Uncertain contribution to energy transition

France’s remaining 56 nuclear plants currently provide about 71 percent of its electricity and capacity is expected to be bolstered by a third-generation EPR reactor at a plant in Flamanville in Normandy, currently 10 years behind schedule. 

The French government’s energy transition targets involve reducing the share of atomic power in its electricity mix to 50 percent by 2035 – a target that raises eyebrows.

“We closed Fessenheim, but I don’t think we’re going to be able to close many other nuclear plants,” says Maxence Cordiez, an engineer in the energy industry. 

The 50 percent target is not realistic, he says: "It offers nothing to carbon transition, will cost a lot of money and will reduce the profitability of nuclear power plants.”

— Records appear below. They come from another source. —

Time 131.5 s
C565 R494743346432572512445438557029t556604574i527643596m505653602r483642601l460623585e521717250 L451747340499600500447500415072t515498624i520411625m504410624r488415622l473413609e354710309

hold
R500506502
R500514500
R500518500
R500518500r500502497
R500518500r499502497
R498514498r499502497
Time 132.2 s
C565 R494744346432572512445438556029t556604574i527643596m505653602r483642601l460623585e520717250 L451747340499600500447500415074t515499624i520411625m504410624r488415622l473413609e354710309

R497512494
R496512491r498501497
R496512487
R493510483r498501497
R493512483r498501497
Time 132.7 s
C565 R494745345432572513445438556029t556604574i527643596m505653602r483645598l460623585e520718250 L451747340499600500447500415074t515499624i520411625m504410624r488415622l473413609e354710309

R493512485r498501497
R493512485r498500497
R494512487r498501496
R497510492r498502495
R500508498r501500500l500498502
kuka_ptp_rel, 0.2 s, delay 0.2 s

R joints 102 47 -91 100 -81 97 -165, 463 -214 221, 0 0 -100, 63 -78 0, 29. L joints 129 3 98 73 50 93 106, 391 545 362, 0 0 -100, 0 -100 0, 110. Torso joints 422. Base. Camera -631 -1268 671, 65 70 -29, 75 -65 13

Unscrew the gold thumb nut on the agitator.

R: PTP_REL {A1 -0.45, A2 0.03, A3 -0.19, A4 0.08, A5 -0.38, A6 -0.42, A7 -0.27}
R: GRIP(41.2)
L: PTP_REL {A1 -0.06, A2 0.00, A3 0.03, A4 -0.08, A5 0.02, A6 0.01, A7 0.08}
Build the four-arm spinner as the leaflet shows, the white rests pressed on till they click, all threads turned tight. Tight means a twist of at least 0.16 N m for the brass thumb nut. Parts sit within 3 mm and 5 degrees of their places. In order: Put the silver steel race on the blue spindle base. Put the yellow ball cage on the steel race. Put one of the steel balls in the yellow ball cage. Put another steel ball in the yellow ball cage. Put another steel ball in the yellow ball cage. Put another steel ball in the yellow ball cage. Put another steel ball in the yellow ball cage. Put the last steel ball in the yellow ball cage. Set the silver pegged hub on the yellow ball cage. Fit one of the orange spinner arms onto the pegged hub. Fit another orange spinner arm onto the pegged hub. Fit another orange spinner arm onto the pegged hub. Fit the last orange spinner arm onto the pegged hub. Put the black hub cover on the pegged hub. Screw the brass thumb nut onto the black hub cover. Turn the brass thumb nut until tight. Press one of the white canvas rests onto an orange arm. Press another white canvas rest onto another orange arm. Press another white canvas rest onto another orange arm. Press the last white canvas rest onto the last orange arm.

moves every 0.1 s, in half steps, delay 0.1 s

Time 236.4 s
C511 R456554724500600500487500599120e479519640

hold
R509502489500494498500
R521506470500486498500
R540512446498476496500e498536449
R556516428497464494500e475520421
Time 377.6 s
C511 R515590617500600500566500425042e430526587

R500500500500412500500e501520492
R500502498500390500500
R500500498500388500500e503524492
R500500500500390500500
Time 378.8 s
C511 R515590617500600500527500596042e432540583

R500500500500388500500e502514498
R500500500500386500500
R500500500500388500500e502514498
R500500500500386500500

One of the criticisms of the closure of the Fessenheim plant is that electricity is likely to be assured by a new greenhouse-gas-emitting coal plant in Germany. 

“In the European network, the electricity production capacities are used by increasing variable prices, so renewable capacities are called first, because they have no variable prices,” Cordiez says. 

That means electricity from non-dispatchable renewable energy sources like wind and solar power is used first, but only when it is available. When it is dark or when the wind is not blowing, demand turns first to nuclear and then to fossil-fuel-produced energy. 

“If you have nuclear capacity available, it will produce before gas or coal power plants,” he says. “If you close Fessenheim, what you don’t produce will be produced by a European gas or coal plant.”

The government said in January it would shut 12 more reactors nearing or passing 40 years of operation by 2035, but on Friday ruled out any further full closures of nuclear power plants.